For employers and employees, qualified disaster relief payments provide several federal income tax advantages over other types of relief payments:
- Qualified disaster relief payments are not subject to federal income tax. In addition, such payments are generally not treated as net earnings from self-employment, wages, or compensation subject to tax for federal tax purposes, so federal estimated tax payments and federal wage withholding are not required on such payments.
- The state and local tax treatment of qualified disaster relief payments may vary from jurisdiction to jurisdiction. Qualified disaster relief payments are excluded from New York State adjusted gross income to the extent that they are excluded from federal adjusted gross income, and such payments are not subject to New York State or New York City withholding.
- Qualified disaster relief payments may be made directly by an employer to an employee.
- The recipient does not have to be financially needy.
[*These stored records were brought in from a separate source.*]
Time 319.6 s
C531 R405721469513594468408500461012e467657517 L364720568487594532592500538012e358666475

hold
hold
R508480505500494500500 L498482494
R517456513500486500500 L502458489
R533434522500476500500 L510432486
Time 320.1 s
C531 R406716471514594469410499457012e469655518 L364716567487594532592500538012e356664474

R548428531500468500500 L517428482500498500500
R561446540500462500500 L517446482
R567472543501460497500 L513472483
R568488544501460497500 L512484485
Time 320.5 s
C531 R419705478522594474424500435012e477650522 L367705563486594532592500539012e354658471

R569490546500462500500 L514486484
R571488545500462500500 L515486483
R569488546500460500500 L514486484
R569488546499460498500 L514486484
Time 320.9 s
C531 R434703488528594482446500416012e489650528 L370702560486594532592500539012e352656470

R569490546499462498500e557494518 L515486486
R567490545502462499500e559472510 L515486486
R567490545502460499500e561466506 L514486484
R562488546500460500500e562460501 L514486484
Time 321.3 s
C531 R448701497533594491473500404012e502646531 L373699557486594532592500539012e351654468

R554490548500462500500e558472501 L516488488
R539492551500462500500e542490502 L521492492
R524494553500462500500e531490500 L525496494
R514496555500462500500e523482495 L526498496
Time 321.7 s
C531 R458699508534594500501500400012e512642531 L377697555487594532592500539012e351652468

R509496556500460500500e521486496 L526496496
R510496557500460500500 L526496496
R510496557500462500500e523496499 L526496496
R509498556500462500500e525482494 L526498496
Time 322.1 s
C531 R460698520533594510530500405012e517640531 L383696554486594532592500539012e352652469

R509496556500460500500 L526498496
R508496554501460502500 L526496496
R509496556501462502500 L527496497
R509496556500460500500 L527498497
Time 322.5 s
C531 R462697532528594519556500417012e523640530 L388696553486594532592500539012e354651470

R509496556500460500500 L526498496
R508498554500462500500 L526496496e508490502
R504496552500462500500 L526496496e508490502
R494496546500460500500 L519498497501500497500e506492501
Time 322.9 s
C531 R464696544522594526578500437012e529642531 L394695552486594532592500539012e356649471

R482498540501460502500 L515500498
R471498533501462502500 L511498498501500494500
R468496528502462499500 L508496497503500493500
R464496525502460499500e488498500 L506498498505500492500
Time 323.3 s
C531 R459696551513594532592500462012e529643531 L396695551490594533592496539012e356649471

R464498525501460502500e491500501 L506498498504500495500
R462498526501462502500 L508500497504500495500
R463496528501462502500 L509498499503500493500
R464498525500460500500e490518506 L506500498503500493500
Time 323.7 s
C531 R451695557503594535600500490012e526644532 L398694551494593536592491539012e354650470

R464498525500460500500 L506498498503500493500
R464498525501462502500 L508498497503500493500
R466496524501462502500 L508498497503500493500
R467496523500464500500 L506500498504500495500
- Qualified disaster relief payments are deductible by employers to the extent that they are deductible under general tax rules. The legislative history for Code Section 139 indicates that the exclusion of qualified disaster relief payments from the income of employees should not prevent their employers from deducting such payments.
- Although the reimbursed expenses must be reasonable and necessary, the employee generally does not have to produce receipts for, or otherwise substantiate the payment of, such expenses, and there is no fixed cap on the amount of such expenses.
Qualified disaster relief payments come with only a few drawbacks. In particular, recipients of qualified disaster relief payments may not claim deductions for expenses reimbursed by such payments.
In making qualified disaster relief payments to employees in connection with the COVID-19 pandemic, employers should keep in mind the following points:
- The payment amounts should be for reasonable and necessary personal, family, living, or funeral expenses incurred by the employee as a result of the pandemic. The payment amounts should neither be based upon, nor be calculated by reference to, the wages or other compensation that would have been paid to the employee but for the pandemic.
- While it is not necessary for an employer to establish a formal plan before making qualified disaster relief payments, it may be prudent to establish a written policy governing the making of such payments.
- Employees should be asked whether claimed expenses have been reimbursed by another source. If an employee were to receive reimbursement of an expense from an insurance company, for example, the reimbursement of the same expense by the employer would not qualify as a qualified disaster relief payment, and the employer’s payment could become fully taxable.
- Although employees are generally not required to substantiate expenses reimbursed by qualified disaster relief payments, employers should maintain records sufficient to substantiate the employers’ entitlement to any resulting deductions.